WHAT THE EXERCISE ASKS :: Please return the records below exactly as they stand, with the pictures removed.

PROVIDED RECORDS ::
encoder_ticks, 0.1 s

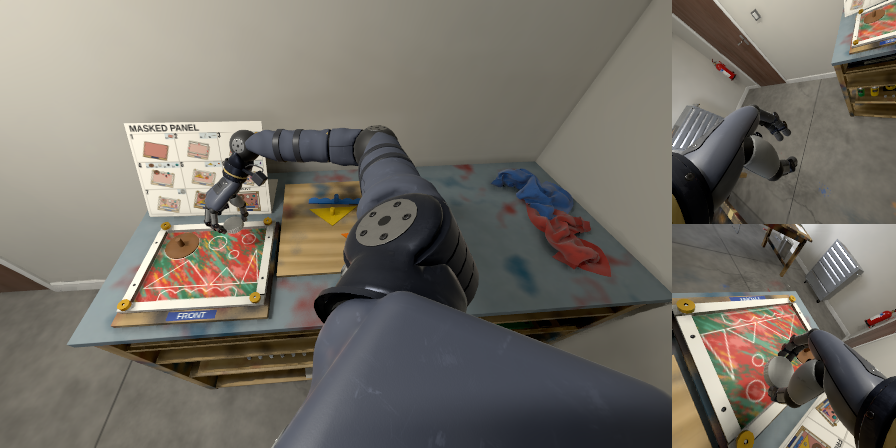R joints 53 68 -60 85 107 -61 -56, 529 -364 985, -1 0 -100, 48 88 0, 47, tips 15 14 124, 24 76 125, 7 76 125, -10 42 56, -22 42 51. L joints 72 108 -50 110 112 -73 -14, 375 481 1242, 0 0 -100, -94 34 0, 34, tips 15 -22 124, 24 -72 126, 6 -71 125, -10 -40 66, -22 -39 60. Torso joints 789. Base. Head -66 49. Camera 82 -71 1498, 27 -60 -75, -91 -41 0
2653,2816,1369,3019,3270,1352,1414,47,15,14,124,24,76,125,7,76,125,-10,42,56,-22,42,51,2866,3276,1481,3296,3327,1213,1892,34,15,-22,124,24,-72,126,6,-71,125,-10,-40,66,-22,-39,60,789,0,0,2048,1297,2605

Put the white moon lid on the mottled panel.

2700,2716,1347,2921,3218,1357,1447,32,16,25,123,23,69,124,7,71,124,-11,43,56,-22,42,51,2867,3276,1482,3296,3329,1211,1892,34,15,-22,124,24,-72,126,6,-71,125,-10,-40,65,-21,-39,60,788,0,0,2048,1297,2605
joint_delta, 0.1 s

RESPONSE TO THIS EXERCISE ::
encoder_ticks, 0.1 s

R joints 53 68 -60 85 107 -61 -56, 529 -364 985, -1 0 -100, 48 88 0, 47, tips 15 14 124, 24 76 125, 7 76 125, -10 42 56, -22 42 51. L joints 72 108 -50 110 112 -73 -14, 375 481 1242, 0 0 -100, -94 34 0, 34, tips 15 -22 124, 24 -72 126, 6 -71 125, -10 -40 66, -22 -39 60. Torso joints 789. Base. Head -66 49. Camera 82 -71 1498, 27 -60 -75, -91 -41 0
2653,2816,1369,3019,3270,1352,1414,47,15,14,124,24,76,125,7,76,125,-10,42,56,-22,42,51,2866,3276,1481,3296,3327,1213,1892,34,15,-22,124,24,-72,126,6,-71,125,-10,-40,66,-22,-39,60,789,0,0,2048,1297,2605

Put the white moon lid on the mottled panel.

2700,2716,1347,2921,3218,1357,1447,32,16,25,123,23,69,124,7,71,124,-11,43,56,-22,42,51,2867,3276,1482,3296,3329,1211,1892,34,15,-22,124,24,-72,126,6,-71,125,-10,-40,65,-21,-39,60,788,0,0,2048,1297,2605
joint_delta, 0.1 s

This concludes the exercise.